Les souvenirs affluaient avec leurs lots de sentiments dont la force avait à peine été affectée par le temps. Elle pouvait ainsi se rappeler de manière très nette, le feu qui brûla en elle la première fois ou leurs regards se croisèrent, ou l’angoisse précèdent sa déclaration, ce moment d’à peine quelques secondes qui parait durer une éternité, puis le pur bonheur qui suivi lorsqu’elle apprit la réciprocité de son amour. Malheureusement d’autres souvenirs, amers eux, revenaient avec la même clarté. Elle revit son père la rosser quand il avait appris la situation. Elle se revit misérable et en larme lorsqu’elle fut forcée de rompre et envoyée chez sa tante pour oublier son amour de jeunesse. C’est arpès être rentré chez elle,  suite à une période de quarante jours passée à se morfondre, que le drame s était produit.

C’était un de ces beaux jours de début de printemps où le soleil baigne la nature de son éclat bienfaiteur et où une légère brise vivifiante vous fait rosir les joues. Finn’, le valet de ferme d’Emeraline, sa tante, l’avait conduit jusqu’à l’auberge de ses parents. Le temps ayant adouci les griefs, elle fut accueillit avec chaleur par sa famille, exception faite de sa plus jeune sœur, Lina, trop malade pour quitter sa couche. C’était dans l’après-midi, alors que la fièvre de Lina avait augmentée, qu’Asmita était partie chercher de l’aide à la mission théologienne locale.

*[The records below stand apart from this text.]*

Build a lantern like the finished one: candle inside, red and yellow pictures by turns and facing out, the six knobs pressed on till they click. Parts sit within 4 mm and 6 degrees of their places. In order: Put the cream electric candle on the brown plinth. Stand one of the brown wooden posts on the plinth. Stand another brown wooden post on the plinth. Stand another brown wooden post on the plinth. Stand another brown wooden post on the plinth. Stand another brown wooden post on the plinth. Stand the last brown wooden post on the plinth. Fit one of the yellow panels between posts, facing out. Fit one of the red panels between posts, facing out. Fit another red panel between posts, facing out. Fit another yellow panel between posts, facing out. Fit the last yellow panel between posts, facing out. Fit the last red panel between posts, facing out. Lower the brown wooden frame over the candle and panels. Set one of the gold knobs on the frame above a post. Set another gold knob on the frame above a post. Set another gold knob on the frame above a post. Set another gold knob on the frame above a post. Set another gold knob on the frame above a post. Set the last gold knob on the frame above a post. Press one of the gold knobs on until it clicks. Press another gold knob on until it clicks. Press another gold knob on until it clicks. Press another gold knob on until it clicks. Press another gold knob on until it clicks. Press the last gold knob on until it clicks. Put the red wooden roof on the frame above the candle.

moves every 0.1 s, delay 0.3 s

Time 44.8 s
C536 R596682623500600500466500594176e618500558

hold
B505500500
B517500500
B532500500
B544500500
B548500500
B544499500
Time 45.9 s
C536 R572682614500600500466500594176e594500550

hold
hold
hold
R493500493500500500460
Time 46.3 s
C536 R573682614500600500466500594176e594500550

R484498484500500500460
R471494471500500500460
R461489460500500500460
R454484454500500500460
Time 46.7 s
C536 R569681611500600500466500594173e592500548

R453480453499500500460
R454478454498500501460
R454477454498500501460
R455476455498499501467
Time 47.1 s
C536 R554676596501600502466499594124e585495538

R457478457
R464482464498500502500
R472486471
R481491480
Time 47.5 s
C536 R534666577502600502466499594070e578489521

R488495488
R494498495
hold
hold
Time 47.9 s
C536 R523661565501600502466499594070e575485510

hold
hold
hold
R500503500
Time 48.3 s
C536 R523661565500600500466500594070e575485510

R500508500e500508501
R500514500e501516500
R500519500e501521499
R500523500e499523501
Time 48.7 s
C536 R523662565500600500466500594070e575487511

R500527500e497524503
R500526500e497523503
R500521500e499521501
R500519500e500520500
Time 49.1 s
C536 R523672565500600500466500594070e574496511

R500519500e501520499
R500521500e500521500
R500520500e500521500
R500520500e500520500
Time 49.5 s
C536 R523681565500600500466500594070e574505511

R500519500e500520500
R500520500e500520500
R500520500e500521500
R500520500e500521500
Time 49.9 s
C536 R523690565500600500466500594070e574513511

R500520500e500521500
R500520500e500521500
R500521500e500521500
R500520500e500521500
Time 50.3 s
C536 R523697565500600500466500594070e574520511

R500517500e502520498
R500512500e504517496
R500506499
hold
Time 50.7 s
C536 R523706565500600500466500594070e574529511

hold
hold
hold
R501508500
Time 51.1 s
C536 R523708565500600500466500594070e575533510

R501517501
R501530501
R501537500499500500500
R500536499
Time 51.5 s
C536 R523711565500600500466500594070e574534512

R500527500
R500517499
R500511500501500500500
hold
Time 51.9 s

Le ciel s’était fait menaçant et la pluie n’avait pas tardé. Asmita, pour gagner du temps, avait décidé de couper à travers les fourrés. Il s’était mis à pleuvoir averse et elle avait alors cherché à s’abriter sous un arbre. Les chausses crottées et le visages griffées part les branchages, elle avait trouvé refuge sous un vieux chaîne plusieurs fois centenaire qui lui avait servi de lieux de rendez vous secret si souvent. Malgré le bruit de la pluie, elle avait entendu d’étranges bruits provenant de derrière un buisson. Curieuse, elle était allée discrètement voir de quoi il retournait. Elle avait ainsi surpris le jeune homme qui avait été son premier amour en plein acte avec une autre fille. Passée la stupeur initiale, un violent sentiment de dégoût et de colère l’avait envahi. Elle qui avait naïvement cru qu’ils auraient pu se revoir à son retour et qui s’en était fait une joie. Elle qui avait été certaine que leurs parents auraient fini par accorder leurs bénédiction à cette union. Elle avait ressenti tout le fiel de cette trahison jusqu’au tréfonds de son âme. C’était à ce moment là, que pour la première fois, elle avait senti cette formidable ruée d’énergie s’élever en elle. Cette puissance l’avait exaltée, la transcendant et menaçant de submerger son esprit. Alors au paroxysme de sa rage elle avait relâché toute cette énergie sur le couple, objet de son courroux. Sans qu’elle eu le temps de comprendre ce qu’il s’était passé, de la foudre avait jailli de ses doigts frappant les amants stupéfés de plein fouet. C’était ainsi qu’elle fit la découverte de ses pouvoirs de magus.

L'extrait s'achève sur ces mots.